JAMA (جاما) is an Iranian political party founded in 1964. The party which was mainly active between 1979 and 1981 and a junior partner in the Cabinet of Bazargan, had been outlawed throughout much of its history due to dissenting the rule of both Pahlavi regime and the Islamic Republic.

== History ==
JAMA, an acronym standing for 'The Liberation Movement of the People of Iran' (جنبش آزادی‌بخش مردم ایران), was founded in 1964 by a number of radical members of the Party of the Iranian People who were led by Kazem Sami and Habibollah Payman. They had come to the conclusion that armed resistance is the best strategy to confront the government following the 1953 coup d'état. In summer 1965, members of the party including the two leaders were arrested which led to effective disruption of their plans. However, the organization continued to exist in small clandestine circles.

In 1977, the leaders of the group split ways. Payman founded the Movement of Militant Muslims while Sami revived the organization with the same acronym, but standing for 'Revolutionary Movement of Muslim People of Iran' (جنبش انقلابی ملت مسلمان ایران). Sami then became the secretary-general of JAMA. A de facto alliance was shaped in the wake of Iranian Revolution, in late fall 1979, between various clerical factions, the Freedom Movement of Iran, the National Front and JAMA. The party became subsequently a junior partner in the Interim Government of Iran led by Mehdi Bazargan.

JAMA formed an electoral pact with four other Islamic groups to compete in the elections for the Assembly for the Final Review of the Constitution, becoming part of the Quintuple Coalition. It also nominated Sami for the 1980 presidential election who ended up in the 6th place with 89,270 votes, constituting 0.63% of the total. Sami was endorsed by 'The Council of the Guilds of the Tehran Bazaar' during the election campaign. JAMA fielded candidates for the 1980 Iranian legislative election, and Sami who was a candidate in Tehran constituency received 835,225 votes in the first round and was qualified for the run-off.

Remnants of JAMA became associated with the nationalist-religious tendency and the Council of Nationalist-Religious Activists of Iran.

== Ideology ==
The ideological lineage of JAMA can be traced back to the Movement of God-Worshipping Socialists, whose second generation members made up the majority of its founding members.

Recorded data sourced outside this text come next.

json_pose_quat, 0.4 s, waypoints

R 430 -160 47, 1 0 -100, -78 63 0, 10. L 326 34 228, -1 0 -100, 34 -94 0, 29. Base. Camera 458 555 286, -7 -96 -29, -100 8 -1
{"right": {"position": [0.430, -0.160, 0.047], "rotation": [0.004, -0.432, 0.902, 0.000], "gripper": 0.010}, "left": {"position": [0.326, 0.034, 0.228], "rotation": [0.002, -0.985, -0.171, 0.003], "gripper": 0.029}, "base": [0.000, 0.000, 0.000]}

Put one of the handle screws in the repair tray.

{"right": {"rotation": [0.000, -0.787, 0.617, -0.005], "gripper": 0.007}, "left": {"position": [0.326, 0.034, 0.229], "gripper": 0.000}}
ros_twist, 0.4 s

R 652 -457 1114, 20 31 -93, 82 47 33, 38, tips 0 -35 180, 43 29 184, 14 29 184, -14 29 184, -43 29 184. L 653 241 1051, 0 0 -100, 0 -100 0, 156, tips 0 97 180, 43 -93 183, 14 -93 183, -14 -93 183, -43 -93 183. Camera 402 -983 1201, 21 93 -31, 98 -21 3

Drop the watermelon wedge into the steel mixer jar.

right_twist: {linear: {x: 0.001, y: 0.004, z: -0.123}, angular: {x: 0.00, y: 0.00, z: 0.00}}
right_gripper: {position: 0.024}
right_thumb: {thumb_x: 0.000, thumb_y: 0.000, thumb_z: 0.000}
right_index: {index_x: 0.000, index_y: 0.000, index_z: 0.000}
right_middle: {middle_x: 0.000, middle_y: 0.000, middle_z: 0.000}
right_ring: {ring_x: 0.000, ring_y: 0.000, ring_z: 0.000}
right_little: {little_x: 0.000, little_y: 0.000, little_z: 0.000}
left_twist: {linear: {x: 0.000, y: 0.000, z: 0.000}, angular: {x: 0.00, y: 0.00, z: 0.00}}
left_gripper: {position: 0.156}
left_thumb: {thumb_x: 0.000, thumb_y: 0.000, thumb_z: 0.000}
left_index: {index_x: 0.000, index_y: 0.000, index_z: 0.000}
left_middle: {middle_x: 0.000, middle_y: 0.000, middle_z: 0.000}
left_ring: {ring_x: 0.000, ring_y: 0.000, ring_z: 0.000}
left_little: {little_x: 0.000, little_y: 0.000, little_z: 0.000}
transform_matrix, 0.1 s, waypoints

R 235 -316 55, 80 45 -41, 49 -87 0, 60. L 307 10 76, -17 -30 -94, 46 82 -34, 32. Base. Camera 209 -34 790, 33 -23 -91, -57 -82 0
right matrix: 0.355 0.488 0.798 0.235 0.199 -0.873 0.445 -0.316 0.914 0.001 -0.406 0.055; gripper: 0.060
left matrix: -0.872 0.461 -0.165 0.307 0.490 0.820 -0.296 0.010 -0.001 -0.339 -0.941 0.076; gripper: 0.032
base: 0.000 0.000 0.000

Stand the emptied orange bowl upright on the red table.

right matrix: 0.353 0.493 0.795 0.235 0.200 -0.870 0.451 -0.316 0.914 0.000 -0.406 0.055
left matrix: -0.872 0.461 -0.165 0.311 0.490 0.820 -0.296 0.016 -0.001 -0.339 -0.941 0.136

The party was a proponent of Islamic socialism and was classified as centre-left on political spectrum. Ervand Abrahamian describes JAMA as "a small intellectual group using Koranic quotations to legitimize socialistic concepts". 'Neither East, nor West', the foreign policy slogan of the post-revolutionary government was advocated by Kazem Sami, who said "we will oppose any kind of hegemony and thus we will not accept imperialist interventions".